El gobierno de Claudia Sheinbaum cumple mañana un año de lidiar con la hiperactiva y hostilizante administración de Donald Trump que se ha convertido en el principal contrapeso del gobierno mexicano y le ha obligado a tener una cotidiana relación de recurrentes concesiones en materia comercial, migratoria y de seguridad.
Lo que ahora se exhibe tras ese golpe es un Estado venezolano intervenido, donde los nuevos gobernantes -miembros del mismo grupo del chavismo tradicional- están sometidos a las instrucciones de Washington.
El 7 de enero pasado la presidenta Sheinbaum decantó: “Más allá de la opinión que se tenga del gobierno de Venezuela, de Maduro, lo que no puede ser es que un país llegue a detener -fuera de todo el marco internacional, de las reglas y las normas internacionales- a un Presidente, por más que tu opinión de ese Presidente sea en contra”.

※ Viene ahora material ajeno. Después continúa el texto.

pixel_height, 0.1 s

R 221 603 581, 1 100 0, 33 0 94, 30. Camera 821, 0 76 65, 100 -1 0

Pero el fondo del asunto parece ser el modelo Delcy. Un gobierno “antitrumpista” controlado por Trump. No es necesario deponerlo, solamente controlarlo.
Durante un año, la presidenta Sheinbaum y Trump han tenido 15 llamadas donde según los comunicados oficiales se habla de fortalecer la cooperación en materia de comercio y seguridad.

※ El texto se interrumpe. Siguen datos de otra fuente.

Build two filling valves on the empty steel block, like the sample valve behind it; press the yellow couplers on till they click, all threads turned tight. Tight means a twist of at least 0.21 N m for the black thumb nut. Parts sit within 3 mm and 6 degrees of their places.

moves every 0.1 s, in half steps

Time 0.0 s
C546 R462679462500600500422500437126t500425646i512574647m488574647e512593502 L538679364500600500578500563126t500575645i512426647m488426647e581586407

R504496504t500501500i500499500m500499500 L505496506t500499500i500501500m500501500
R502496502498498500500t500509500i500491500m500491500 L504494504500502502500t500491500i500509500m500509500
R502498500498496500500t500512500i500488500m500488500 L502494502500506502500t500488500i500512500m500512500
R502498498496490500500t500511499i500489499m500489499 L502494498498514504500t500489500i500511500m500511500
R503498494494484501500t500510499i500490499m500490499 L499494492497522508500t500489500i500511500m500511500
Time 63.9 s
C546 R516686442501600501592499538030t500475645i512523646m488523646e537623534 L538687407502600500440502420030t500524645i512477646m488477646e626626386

La relación telefónica aparentemente tersa no ha evitado que Trump avance yardas en su ofensiva. Los suspiros mexicanos de alivio cada que cuelgan resuenan cada vez más fuerte. Pero parece ya un recurso agotado.

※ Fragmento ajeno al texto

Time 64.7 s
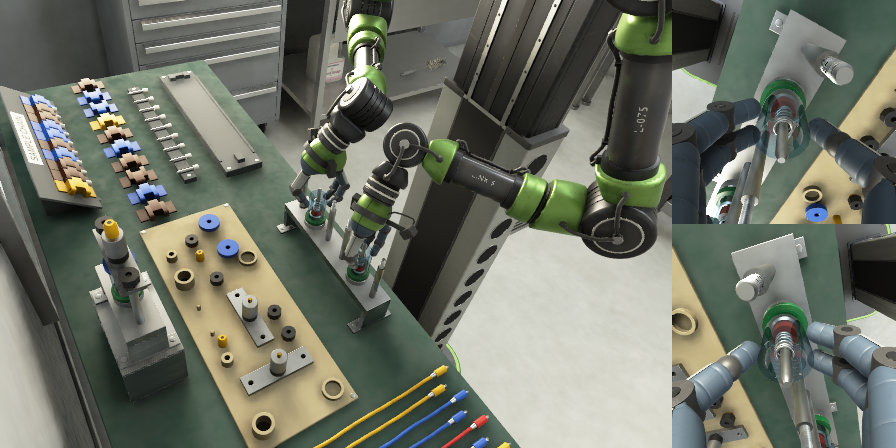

El gobierno mexicano requiere de una estrategia definida, pública, consensada menos dependiente de los estados de ánimo, las porras y la estridencia para orientarse hacia la construcción de un tejido de resistencia social estable que fortalezca capacidades de negociación en ámbitos económicos, comerciales, políticos y de seguridad.
En medio de las sucesivas derrotas de las izquierdas latinoamericanas en los últimos años (Bolivia, Argentina, Chile, Ecuador, Cuba, Venezuela) el socialista chileno Gabriel Boric comentó en el balance de su derrota ante el pinochetista José Antonio Kast, en una extraordinaria entrevista con el periodista español Javier Lafuente: “La política democrática no es de heroísmo, sino de consistencia, responsabilidad y transformación real de las condiciones de vida de la gente. Yo puedo tener discursos incendiarios, encontrar antagonistas, prometer cualquier cosa, pero si la calidad de la vida no mejora, es irrelevante”.
Crítico también del régimen cubano al que no duda en calificar de dictadura, Boric trasluce una desilusión ante el sectarismo o la imposibilidad de su gobierno por consensar con los que opinan diferente, que no eran solo los políticos sino en buena medida los electores. Y que eso le costó la elección.
Sheinbaum rechaza un modelo de tutelaje estadounidense en cualquier modalidad, incluida la fórmula Delcy. Pero no puede cerrar los ojos frente a las necesidades de cooperación con Trump. Y esas no van con encerrarse con los suyos a cantar consignas.
La estrategia debe mirar a México de otro modo: a las universidades, a los empresarios, a los profesionistas antes que a los políticos de la oposición, aunque igualmente debe escucharlos. El propósito debe ser tejer con sectores amplios una fuerte red de acuerdo, intercambio de ideas, resistencia y colaboración. Consolidar apoyo amplio para la negociación y para atemperar las amenazas y eventuales acciones estadounidenses.
Dijo Boric: “La izquierda que solamente le echa la culpa al adversario está condenada a diluirse”. En las circunstancias actuales es atendible en México esa reflexión.